Я остановился, пережидая, пока пройдут все партизаны. Шли они гуськом, длинною вереницей, растянувшись почти на час пути. Шокшин был последним. Он держал под руку бойца и говорил:
— Я сразу понял, когда в тот раз все брились, а ты не стал, что ослаб парень. От комаров не отмахивался. Ну вот, Титов возьмет у тебя трофейный автомат. Легче станет. Подумай, ты прошел уже три четверти пути. Идти-то осталось всего четверть. Придешь — героем будешь, отдохнешь. А побреешься, так и девушки на тебя заглядываться станут… Вот и шагай! А ежели без приказа валиться спать будешь, то раз поднял, второй подниму с земли, а продолжать будешь — взыскание наложу.
И, помолчав, Леша добавил:
— Будь мужчиной! Знаешь, что говорил Антикайнен? Настоящий мужчина идет до тех пор, пока у него хватает сил, идет до тех пор, пока не упадет, после этого он подымается и снова идет и проходит еще вдвое больше.
Я взял автомат и положил к себе в мешок. Теперь там было два.

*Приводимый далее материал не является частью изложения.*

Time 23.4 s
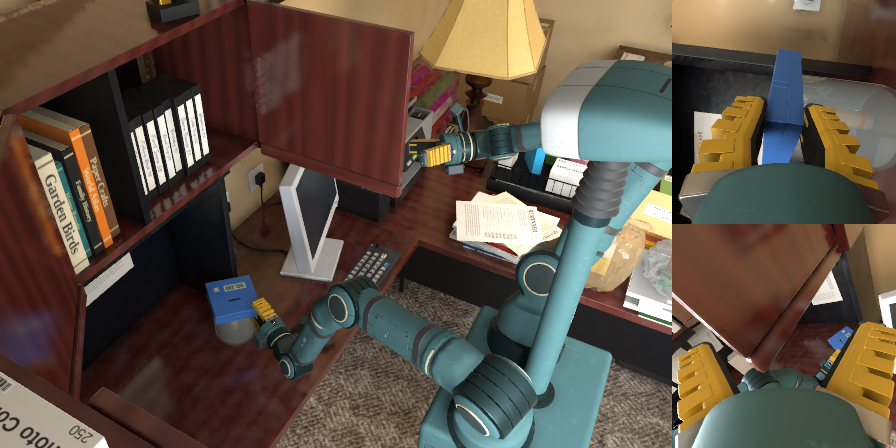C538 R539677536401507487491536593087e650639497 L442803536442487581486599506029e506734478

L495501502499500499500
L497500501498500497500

Мы с Шокшиным шли позади, а боец, кряхтя, прихрамывая и ворча, топал перед нами. Это был хороший боец, и сон, сваливающий его с ног, — неприятная случайность. Но тем злее были мы на него в ту минуту, потому что кому из нас не хотелось, забыв обо всех делах, упасть на землю и спать хотя бы час, полчаса, пять минут, минуточку… Земля так и манила к себе.
Потом я догнал Кархунена. Мы разговаривали с ним об Иване Фаддеевиче.
Здесь, на пути, как всегда, мы оставляли засаду. Часа через три отряд достигнет берега озера. Самолет будет к полуночи. И комиссар решил облегчить муки Ивана Фаддеевича — оставить его здесь с засадой, пусть отдохнет от тряски. Когда самолет придет, будет пущено несколько ракет, и тогда уже отдохнувшего командира принесут те, кто с ним останется.
А если самолет не прилетит, пусть партизаны рано утром принесут Ивана Фаддеевича к берегу, и там их будет ждать смена. Место встречи на берегу озера, у старой лесной рыбачьей избушки.